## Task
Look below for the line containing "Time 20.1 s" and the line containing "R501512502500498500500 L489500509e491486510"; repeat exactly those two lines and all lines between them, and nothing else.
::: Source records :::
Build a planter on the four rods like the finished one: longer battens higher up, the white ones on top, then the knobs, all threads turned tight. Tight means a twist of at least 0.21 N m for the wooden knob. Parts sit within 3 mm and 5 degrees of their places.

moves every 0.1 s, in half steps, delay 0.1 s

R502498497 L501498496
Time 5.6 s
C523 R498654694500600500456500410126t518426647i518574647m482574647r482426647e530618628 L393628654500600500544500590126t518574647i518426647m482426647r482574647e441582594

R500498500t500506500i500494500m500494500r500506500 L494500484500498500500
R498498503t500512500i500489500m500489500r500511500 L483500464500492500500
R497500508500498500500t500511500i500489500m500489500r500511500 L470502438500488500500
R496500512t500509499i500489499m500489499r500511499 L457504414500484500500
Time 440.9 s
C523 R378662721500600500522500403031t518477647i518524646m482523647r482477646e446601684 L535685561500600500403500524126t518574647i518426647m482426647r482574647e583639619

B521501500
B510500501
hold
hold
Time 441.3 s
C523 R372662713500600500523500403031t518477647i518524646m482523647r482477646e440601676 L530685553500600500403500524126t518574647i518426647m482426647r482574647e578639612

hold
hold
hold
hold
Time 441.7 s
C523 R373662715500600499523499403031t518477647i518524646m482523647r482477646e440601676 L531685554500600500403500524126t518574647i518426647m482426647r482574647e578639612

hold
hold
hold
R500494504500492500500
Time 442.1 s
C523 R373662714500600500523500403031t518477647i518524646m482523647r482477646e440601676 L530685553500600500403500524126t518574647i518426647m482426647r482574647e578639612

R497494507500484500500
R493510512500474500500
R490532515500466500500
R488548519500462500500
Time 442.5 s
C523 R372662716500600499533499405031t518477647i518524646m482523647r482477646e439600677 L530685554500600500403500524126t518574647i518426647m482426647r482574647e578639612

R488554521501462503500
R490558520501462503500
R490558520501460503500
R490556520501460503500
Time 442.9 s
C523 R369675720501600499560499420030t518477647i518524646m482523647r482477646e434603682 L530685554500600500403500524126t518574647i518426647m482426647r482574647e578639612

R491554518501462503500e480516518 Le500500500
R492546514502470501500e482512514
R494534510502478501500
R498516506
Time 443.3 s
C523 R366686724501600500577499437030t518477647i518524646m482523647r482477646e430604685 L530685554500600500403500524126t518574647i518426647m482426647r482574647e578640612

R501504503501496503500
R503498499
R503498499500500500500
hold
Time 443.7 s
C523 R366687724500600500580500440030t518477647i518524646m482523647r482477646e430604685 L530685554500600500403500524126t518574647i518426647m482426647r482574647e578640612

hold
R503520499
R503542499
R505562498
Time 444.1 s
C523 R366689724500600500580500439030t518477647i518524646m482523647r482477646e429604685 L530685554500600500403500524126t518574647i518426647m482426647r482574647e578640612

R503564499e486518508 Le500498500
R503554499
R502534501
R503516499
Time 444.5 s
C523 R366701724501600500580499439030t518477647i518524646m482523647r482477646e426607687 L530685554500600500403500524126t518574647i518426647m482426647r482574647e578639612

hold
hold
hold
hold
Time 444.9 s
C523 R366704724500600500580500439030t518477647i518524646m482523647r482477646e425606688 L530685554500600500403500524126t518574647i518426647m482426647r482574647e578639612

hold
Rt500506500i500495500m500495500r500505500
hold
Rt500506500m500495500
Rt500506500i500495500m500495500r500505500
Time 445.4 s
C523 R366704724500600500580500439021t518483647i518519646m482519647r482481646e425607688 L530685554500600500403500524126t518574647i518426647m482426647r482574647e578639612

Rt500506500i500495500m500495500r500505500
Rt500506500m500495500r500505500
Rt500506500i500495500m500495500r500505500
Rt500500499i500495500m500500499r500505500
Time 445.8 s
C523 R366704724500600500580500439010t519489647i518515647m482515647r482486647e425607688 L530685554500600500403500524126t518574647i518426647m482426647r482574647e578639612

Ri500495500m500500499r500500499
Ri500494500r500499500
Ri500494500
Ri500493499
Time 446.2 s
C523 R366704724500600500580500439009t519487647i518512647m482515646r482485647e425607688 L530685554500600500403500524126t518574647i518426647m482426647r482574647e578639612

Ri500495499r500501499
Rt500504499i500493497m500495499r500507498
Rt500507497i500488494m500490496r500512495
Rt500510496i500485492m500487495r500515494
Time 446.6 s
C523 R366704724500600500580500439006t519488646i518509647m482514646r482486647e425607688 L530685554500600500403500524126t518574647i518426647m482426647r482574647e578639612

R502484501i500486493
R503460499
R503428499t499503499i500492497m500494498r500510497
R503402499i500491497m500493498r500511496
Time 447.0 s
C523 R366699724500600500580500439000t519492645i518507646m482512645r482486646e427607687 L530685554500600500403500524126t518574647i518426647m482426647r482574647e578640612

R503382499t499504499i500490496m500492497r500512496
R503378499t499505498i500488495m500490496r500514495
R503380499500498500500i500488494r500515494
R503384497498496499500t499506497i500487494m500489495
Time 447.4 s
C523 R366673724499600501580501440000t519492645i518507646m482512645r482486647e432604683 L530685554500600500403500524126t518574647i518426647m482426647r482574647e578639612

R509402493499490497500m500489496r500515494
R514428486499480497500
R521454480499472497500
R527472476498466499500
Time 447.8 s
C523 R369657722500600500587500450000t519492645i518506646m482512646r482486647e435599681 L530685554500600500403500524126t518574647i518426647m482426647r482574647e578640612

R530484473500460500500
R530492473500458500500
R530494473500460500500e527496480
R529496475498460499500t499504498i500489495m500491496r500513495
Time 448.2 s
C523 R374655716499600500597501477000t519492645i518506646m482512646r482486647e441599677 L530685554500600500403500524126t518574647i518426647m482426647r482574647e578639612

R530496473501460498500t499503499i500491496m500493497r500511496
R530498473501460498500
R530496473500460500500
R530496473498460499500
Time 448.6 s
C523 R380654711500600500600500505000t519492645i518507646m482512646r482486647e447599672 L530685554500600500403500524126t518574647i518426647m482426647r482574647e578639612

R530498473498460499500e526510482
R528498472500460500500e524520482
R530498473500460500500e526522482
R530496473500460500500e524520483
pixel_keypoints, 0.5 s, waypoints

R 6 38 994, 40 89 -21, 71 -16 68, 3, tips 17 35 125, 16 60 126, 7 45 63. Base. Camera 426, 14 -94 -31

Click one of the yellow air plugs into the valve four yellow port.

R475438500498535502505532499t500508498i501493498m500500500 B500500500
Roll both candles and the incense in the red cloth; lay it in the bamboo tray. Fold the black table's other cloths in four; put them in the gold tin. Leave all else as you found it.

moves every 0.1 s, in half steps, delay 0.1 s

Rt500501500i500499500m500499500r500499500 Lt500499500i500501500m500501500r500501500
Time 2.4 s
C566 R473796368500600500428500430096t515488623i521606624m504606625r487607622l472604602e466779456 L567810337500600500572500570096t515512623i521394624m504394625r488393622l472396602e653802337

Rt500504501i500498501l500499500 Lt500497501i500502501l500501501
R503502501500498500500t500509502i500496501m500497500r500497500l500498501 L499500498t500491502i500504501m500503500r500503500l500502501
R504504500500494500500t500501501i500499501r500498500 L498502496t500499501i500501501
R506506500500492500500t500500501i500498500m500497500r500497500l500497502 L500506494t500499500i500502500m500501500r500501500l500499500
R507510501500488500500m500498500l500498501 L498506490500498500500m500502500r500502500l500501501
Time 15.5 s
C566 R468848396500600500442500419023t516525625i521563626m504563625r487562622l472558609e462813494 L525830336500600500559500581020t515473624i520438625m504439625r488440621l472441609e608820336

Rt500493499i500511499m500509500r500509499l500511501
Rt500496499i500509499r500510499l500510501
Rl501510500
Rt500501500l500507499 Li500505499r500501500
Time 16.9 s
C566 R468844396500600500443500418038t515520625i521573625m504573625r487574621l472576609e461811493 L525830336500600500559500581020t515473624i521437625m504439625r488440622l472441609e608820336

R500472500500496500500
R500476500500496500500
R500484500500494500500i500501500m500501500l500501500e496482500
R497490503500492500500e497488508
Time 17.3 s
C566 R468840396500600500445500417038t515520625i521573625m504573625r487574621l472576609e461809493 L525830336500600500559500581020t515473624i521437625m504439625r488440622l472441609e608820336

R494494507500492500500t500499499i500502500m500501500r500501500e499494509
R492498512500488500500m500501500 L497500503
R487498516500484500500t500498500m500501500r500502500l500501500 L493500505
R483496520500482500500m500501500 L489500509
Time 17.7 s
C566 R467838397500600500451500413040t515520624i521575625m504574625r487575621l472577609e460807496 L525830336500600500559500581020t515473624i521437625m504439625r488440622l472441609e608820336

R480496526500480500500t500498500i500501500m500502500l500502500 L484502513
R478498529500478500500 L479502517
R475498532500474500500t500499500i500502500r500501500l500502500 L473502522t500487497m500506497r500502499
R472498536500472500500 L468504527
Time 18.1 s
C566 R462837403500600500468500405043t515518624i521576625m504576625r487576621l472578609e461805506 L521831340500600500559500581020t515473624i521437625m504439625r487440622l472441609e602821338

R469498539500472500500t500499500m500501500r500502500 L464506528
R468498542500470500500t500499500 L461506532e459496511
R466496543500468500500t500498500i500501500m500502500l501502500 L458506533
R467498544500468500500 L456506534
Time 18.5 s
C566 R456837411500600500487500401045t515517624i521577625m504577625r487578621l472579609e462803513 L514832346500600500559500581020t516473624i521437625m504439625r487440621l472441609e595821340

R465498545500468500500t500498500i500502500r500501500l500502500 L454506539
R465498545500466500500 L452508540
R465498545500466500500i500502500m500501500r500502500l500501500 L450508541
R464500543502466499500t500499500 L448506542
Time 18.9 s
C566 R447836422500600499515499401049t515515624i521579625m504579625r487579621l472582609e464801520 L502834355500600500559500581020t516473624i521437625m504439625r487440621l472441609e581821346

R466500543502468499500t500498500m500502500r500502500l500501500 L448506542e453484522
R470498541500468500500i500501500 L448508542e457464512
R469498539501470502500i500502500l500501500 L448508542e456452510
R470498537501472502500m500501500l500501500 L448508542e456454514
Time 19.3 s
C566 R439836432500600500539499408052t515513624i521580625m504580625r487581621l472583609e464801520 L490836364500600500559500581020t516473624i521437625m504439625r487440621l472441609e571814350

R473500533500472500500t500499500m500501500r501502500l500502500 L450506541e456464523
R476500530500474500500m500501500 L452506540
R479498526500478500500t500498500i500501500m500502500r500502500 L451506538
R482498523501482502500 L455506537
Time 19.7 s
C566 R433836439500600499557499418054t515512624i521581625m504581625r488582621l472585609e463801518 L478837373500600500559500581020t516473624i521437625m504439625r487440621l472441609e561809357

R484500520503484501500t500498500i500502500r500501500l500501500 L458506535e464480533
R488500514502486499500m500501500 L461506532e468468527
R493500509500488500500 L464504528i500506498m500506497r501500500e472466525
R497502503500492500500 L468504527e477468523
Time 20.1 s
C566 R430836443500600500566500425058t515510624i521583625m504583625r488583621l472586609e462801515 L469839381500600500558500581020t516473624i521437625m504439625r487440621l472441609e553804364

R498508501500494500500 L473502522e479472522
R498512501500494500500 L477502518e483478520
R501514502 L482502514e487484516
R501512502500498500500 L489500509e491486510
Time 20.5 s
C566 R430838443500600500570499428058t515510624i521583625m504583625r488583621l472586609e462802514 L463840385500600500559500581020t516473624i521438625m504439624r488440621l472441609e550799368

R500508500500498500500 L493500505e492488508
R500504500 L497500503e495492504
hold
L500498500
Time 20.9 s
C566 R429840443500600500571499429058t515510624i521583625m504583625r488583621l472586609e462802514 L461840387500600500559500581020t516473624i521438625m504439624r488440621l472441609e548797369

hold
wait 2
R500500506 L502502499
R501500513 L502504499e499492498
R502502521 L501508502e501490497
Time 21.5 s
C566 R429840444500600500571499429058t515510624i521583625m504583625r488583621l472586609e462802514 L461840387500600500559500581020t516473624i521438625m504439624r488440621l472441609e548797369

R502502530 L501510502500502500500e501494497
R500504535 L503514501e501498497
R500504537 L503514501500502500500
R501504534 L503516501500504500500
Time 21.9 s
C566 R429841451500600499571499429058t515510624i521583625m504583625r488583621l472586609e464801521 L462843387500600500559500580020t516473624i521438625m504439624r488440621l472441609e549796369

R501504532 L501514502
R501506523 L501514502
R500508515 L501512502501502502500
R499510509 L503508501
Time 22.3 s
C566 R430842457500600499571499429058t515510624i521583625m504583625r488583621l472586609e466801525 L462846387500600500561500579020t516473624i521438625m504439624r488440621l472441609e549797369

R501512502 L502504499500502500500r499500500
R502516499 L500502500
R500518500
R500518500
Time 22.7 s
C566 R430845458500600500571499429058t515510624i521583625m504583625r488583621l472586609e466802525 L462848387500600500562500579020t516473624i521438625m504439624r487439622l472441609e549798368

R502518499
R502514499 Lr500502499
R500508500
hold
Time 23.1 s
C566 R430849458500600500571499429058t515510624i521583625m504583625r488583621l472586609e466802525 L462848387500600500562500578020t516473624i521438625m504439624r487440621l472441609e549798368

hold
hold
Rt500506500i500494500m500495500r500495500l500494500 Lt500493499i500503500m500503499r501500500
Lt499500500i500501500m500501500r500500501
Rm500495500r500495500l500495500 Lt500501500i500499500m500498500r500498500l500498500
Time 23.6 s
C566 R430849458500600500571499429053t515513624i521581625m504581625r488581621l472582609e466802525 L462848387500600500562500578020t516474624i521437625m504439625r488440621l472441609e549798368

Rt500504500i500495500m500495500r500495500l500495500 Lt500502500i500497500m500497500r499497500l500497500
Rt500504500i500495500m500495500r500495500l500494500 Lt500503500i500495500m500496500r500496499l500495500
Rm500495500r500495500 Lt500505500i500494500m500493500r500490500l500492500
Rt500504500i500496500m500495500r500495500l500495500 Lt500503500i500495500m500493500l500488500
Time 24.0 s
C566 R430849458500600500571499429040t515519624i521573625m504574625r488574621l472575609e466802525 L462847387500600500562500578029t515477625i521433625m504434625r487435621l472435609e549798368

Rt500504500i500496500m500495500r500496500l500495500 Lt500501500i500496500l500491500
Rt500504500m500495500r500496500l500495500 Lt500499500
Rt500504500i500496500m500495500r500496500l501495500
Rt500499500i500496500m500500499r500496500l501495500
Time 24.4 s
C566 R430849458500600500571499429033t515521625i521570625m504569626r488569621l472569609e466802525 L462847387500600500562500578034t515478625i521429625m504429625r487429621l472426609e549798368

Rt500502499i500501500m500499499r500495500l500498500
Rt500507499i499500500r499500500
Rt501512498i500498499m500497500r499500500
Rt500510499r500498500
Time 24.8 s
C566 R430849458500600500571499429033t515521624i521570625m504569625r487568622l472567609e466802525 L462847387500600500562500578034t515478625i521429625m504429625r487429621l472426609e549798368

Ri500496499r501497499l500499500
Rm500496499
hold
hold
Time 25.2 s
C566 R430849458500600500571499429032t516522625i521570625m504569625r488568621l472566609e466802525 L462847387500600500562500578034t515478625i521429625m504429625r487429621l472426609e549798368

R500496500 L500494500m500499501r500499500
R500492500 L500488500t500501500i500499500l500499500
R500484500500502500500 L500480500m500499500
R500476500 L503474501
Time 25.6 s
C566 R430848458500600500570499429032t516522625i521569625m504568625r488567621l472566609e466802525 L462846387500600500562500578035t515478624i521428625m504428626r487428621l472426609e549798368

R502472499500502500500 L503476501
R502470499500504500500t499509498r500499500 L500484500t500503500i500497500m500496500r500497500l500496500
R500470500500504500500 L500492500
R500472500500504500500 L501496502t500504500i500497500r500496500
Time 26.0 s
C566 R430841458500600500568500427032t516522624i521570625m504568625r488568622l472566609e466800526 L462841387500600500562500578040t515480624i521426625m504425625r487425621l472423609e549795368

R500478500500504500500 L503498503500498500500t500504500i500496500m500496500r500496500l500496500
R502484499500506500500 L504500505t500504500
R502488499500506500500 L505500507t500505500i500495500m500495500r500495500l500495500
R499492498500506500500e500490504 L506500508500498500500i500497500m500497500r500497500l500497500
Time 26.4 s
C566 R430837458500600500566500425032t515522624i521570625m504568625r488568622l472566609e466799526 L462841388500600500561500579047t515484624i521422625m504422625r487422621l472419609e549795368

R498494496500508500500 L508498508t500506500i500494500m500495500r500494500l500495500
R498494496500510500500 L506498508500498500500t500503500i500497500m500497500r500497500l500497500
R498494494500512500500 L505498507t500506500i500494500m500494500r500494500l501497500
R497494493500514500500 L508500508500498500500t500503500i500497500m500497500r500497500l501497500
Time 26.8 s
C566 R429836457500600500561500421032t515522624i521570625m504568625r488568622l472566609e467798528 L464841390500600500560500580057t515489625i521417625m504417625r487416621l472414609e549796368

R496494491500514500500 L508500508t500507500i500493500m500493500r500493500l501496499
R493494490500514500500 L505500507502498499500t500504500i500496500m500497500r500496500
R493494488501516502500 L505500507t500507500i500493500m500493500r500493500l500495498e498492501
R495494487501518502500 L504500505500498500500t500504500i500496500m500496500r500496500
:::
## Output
Time 20.1 s
C566 R430836443500600500566500425058t515510624i521583625m504583625r488583621l472586609e462801515 L469839381500600500558500581020t516473624i521437625m504439625r487440621l472441609e553804364

R498508501500494500500 L473502522e479472522
R498512501500494500500 L477502518e483478520
R501514502 L482502514e487484516
R501512502500498500500 L489500509e491486510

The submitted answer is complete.